E-Mail Send & Receive

ArkCase will require access to a mail relay to send e-mail, and a (set of) IMAP account(s) to receive it. To configure these, use the following configruation model:

global:
  email:

    # E-mail sending configurations
    send:
      # Connection mode (plaintext, ssl, starttls is default)
      # connect: starttls

      # The mail relay's hostname or IP
      host: "my.mail-relay.com"

      # Only needed if using non-standard ports.
      # Both plaintext and starttls will use 25, ssl will use 465
      # port: 25

      # ArkCase currently requires e-mail authentication, so you MUST set these two
      # values to non-null, non-empty strings
      username: "my-mail-relay-user"
      password: "MyZ00p3rZe3kr1t"

      # The e-mail address to use in the From: header
      from: "noreply-arkcase@my.domain.com"

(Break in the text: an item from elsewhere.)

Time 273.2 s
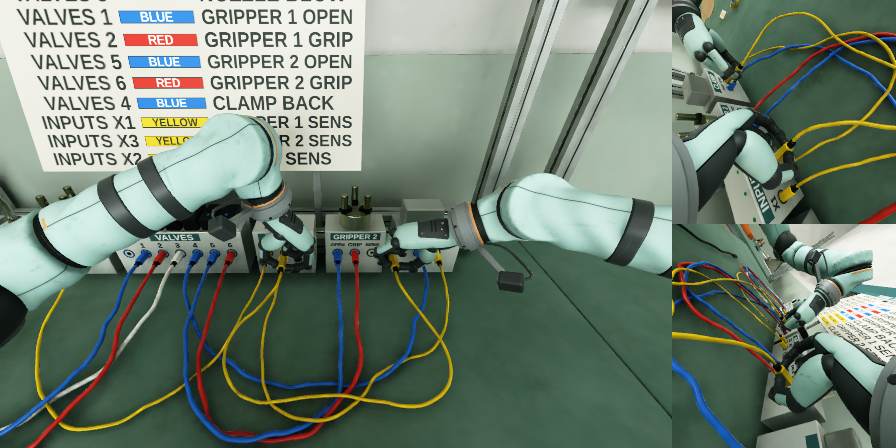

    # E-mail receiving configurations
    receive:
      # The host to pull e-mail from (will use IMAP+SSL)
      host: "my.imap.server.com"

      # The port is only needed if it's not 993
      # port: 993

SSL/TLS Considerations

In order to consume external services using SSL/TLS, it’s important to establish trust between the ArkCase stack and those services. The expectation is that those services will be utilizing certificates signed by a Certification Authority. Thus, the solution to establish trust is to enable the adding of those CA certificates into the stack’s trust-at-large. The way to establish that trust is by the following configuration model:

global:
  trusts:

    # A URL that leads directly to a certificate, or certificate chain.
    # Only CA certificates will be added to the trust.
    - http://www.my-certificates.com/trusted/root.pem

    # An actual PEM-encoded certificate, or chain. Only CA certificates
    # will be added to the trust.
    - |
      -----BEGIN CERTIFICATE-----
      MIIFeDCCBGCgAwIBAgIBLTANBgkqhkiG9w0BAQsFADCBtzELMAkGA1UEBhMCQ1Ix
      ETAPBgNVBAgTCFNhbiBKb3NlMRIwEAYDVQQHEwlTYW50YSBBbmExFzAVBgNVBAoT
      DkVydWRpY2l0eSBTLkEuMRwwGgYDVQQLExNTZWN1cml0eSBPcGVyYXRpb25zMSMw
      BgNVBAoTDkVydWRpY2l0eSBTLkEuMRwwGgYDVQQLExNTZWN1cml0eSBPcGVyYXRp
      b25zMRkwFwYDVQQDExBkaWVnby5yaXZlcmEucHJ2MSUwIwYJKoZIhvcNAQkBFhZz
      ......
      -----END CERTIFICATE-----

    # A string of the form [serverName@]hostName:port, which will be queried
    # using openssl s_client to obtain the offered certificates, and any CA
    # certificates returned will be added to the trust.
    - psql.service.com@10.35.4.32:3434

You can add any number of certificates or pointers/URLs to certificates here. Only CA certificates (basicConstraints.CA=TRUE) will be added to the trust stores.